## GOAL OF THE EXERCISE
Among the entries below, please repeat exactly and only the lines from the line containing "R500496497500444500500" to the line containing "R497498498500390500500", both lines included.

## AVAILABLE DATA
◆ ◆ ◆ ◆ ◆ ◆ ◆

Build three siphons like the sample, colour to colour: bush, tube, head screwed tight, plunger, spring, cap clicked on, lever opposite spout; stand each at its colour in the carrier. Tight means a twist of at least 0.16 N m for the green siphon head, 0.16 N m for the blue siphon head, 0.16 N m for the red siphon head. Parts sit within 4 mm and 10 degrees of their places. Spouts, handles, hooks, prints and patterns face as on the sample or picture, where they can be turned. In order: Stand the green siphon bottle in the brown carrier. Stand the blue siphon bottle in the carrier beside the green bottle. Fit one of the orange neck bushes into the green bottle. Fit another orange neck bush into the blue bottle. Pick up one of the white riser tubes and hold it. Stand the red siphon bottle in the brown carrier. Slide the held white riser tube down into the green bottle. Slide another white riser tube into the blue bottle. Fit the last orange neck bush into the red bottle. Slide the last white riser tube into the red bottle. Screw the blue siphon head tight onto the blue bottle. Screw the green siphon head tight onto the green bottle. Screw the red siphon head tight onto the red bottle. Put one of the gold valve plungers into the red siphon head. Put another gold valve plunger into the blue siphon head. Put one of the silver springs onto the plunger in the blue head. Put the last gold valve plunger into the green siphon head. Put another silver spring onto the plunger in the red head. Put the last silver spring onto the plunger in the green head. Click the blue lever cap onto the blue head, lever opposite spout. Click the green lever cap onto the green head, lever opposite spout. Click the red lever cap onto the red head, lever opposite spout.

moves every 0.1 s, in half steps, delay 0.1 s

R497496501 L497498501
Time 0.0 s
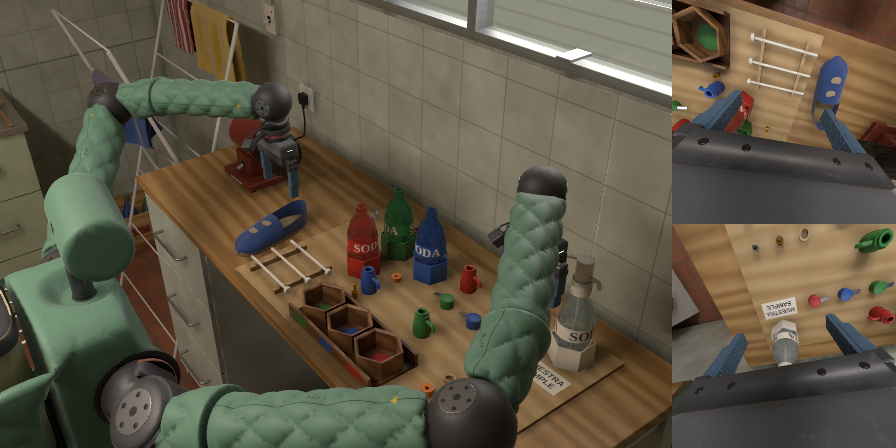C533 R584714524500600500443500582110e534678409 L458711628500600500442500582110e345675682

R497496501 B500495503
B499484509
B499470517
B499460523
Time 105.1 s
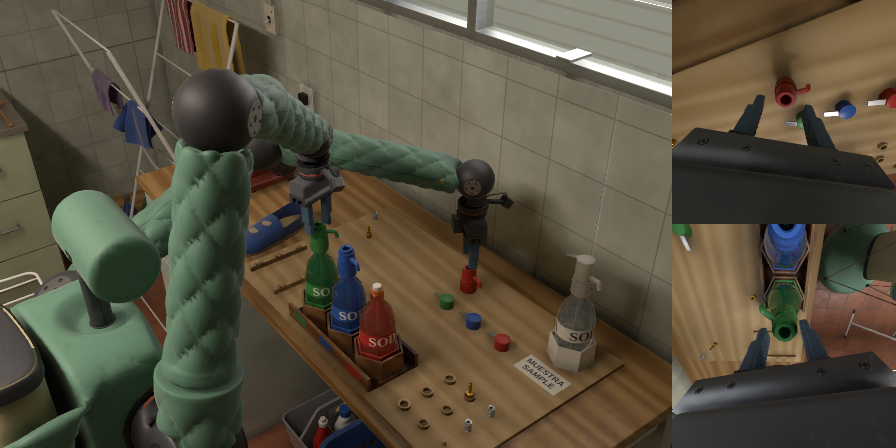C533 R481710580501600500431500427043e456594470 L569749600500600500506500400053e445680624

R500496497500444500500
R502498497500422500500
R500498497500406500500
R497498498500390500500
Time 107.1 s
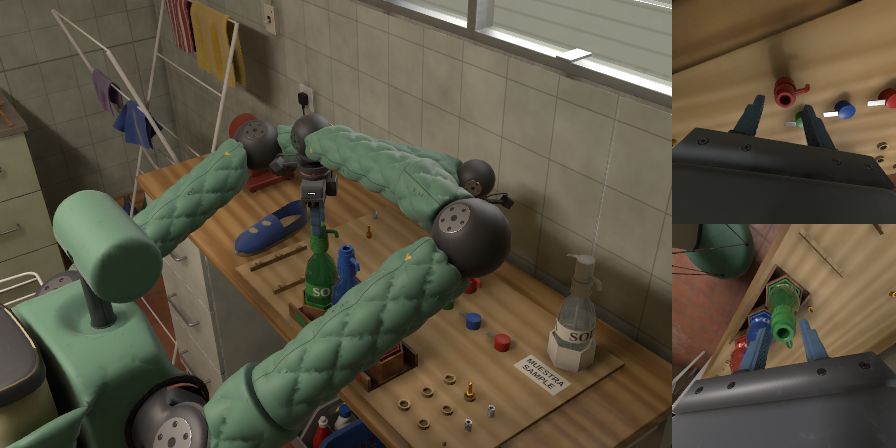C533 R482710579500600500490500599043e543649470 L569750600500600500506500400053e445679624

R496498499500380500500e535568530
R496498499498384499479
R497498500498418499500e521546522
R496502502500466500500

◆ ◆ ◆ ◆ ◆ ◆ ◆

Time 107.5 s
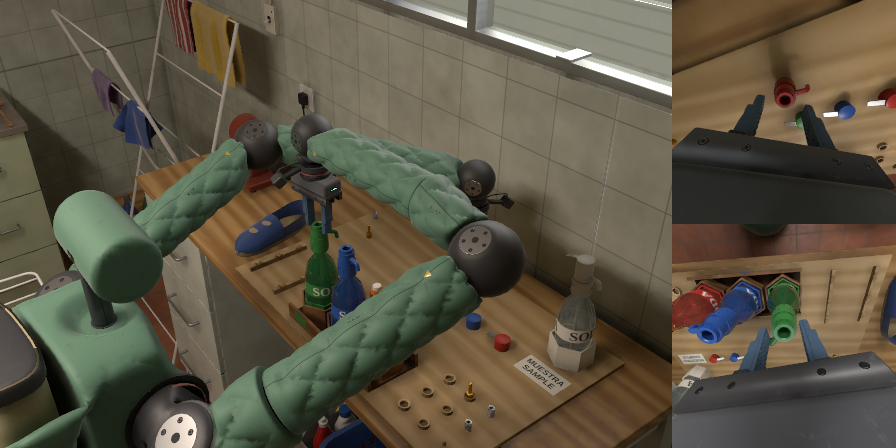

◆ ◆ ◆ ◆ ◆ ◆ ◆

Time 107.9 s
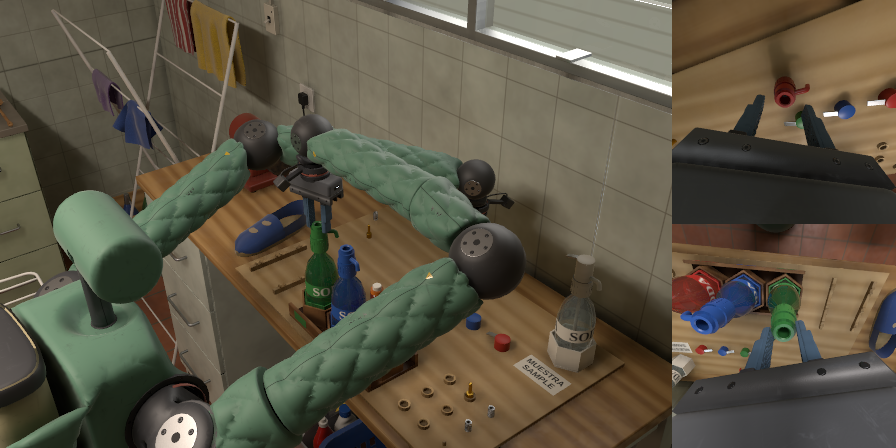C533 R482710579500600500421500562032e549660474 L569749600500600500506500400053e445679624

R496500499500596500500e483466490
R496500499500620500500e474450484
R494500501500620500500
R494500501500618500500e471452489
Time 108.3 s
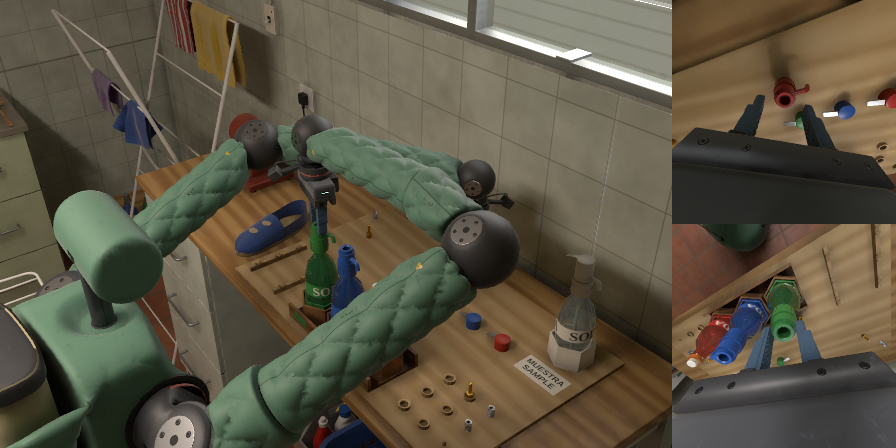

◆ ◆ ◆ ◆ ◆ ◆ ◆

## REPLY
R500496497500444500500
R502498497500422500500
R500498497500406500500
R497498498500390500500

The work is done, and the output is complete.